Module 4: Designing Lean Dashboards and Performance Visualization
- Choose between digital wallboards and physical Andon boards based on workforce mobility and union agreements.
- Define escalation protocols when a metric breaches red-zone thresholds, including who is notified and within what timeframe.
- Design color-coded performance indicators that comply with accessibility standards for colorblind operators.
- Limit the number of KPIs displayed on a single dashboard to avoid cognitive overload during shift handovers.
- Include trend lines for OEE over the past 30 days while suppressing daily noise through moving averages.
- Align dashboard ownership with line supervisor responsibilities to ensure accountability for displayed metrics.
Module 5: Sustaining Metrics Through Standard Work and Audits
- Embed metric verification steps into daily tiered operational meetings to ensure data accuracy.
- Assign responsibility for updating standardized work documents when process changes affect metric definitions.
- Conduct layered process audits that include checks for correct data recording practices at each workstation.
- Rotate audit responsibilities across shift leads to prevent normalization of deviance in metric reporting.
- Revise standard work instructions when automation reduces manual data entry points.
- Track audit completion rates and finding closure times as leading indicators of system reliability.
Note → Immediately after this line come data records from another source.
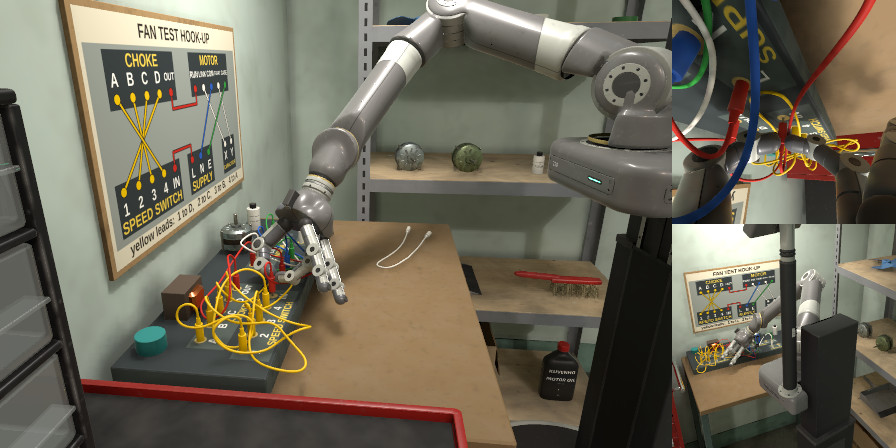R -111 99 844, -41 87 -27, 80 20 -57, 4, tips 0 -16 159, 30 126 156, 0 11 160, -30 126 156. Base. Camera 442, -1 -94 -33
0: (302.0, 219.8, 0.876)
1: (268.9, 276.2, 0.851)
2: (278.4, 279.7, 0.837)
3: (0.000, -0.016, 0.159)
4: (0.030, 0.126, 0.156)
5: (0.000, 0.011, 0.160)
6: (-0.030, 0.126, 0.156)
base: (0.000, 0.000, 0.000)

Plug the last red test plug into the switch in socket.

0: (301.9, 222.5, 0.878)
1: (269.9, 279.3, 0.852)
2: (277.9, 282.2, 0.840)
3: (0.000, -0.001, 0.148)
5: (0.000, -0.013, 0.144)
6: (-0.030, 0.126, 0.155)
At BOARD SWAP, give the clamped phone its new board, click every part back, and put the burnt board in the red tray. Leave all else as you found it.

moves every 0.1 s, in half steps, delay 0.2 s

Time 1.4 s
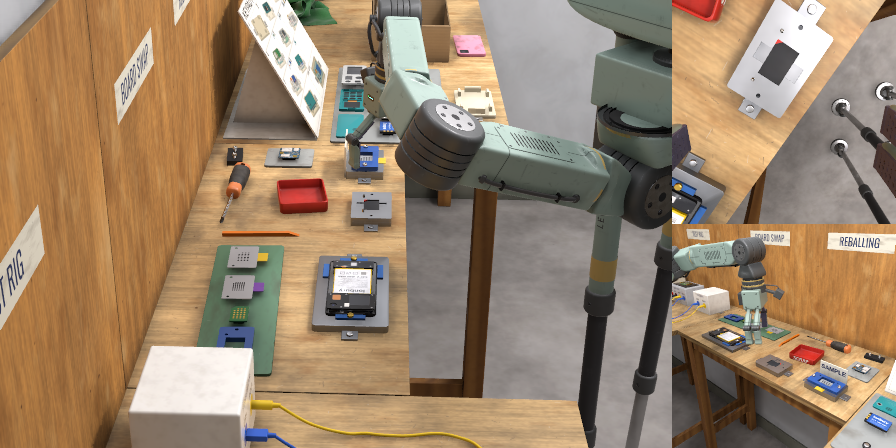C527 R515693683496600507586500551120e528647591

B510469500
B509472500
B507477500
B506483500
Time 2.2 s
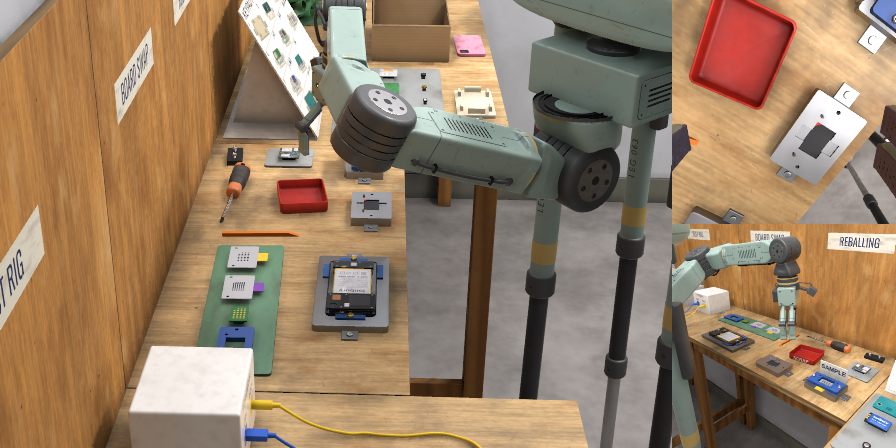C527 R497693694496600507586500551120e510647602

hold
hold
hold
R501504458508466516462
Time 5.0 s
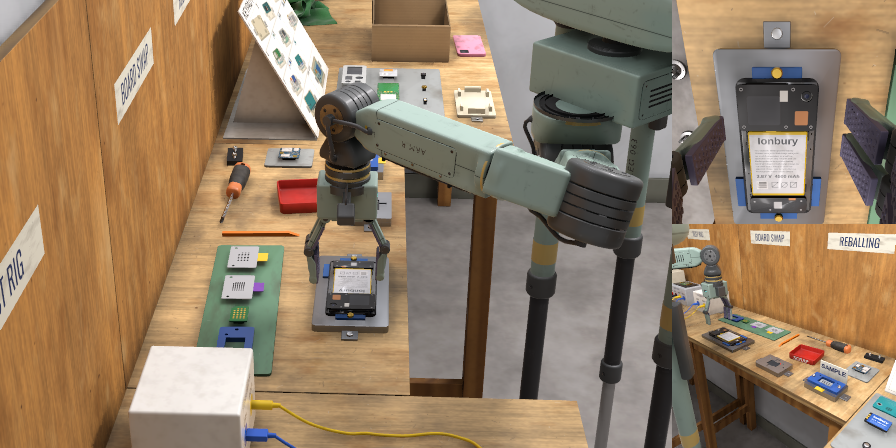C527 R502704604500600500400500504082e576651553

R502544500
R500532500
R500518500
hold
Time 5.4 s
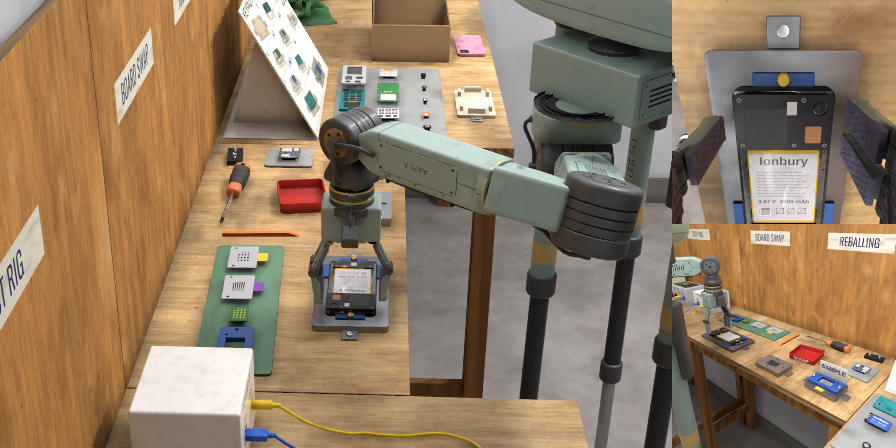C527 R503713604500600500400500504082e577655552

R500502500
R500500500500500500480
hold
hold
Module 6: Root Cause Analysis and Continuous Improvement Cycles
- Select between 5 Whys and fishbone diagrams based on problem complexity and team experience level.
- Link recurring metric deviations—e.g., repeated downtime spikes—to specific kaizen events with defined scope.
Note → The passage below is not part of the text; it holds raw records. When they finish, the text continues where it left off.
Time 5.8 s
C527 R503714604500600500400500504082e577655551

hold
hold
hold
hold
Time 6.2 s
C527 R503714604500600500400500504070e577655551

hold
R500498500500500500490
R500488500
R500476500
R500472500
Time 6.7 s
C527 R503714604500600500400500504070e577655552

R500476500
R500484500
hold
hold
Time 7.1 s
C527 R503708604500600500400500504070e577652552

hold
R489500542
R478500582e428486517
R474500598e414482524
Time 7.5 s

- Validate countermeasures by measuring pre- and post-intervention performance over statistically significant cycles.
- Use Pareto analysis to prioritize which process bottlenecks to address when multiple metrics are out of range.
- Document root cause findings in a centralized system to prevent redundant investigations across similar lines.
- Adjust control limits on control charts after process improvements to reflect new performance baselines.
Module 7: Scaling Lean Metrics Across Multi-Site Operations
- Standardize metric definitions across facilities while allowing site-specific adjustments for equipment variance.
- Implement a centralized data warehouse that normalizes OEE calculations despite differing shift structures.
- Address resistance from site managers who perceive corporate metrics as misaligned with local constraints.
- Roll out pilot dashboards at one facility before enterprise deployment to test data integration logic.
- Train regional Lean champions to audit metric consistency during cross-site benchmarking visits.
- Balance global benchmarking with local autonomy by setting performance bands instead of rigid targets.
Module 8: Governance, Compliance, and Ethical Use of Performance Data
- Define access controls for performance data to prevent frontline workers from viewing peer comparison dashboards.
- Establish review cycles for metric relevance to avoid tracking obsolete KPIs after process redesigns.
- Address manipulation risks—e.g., pre-staging materials before shift changes—through behavioral audits.
- Ensure labor agreement compliance when using individual operator efficiency metrics in performance reviews.
- Document data retention policies for shop floor metrics in alignment with regional privacy regulations.
- Conduct quarterly governance reviews to retire underperforming metrics and introduce leading indicators.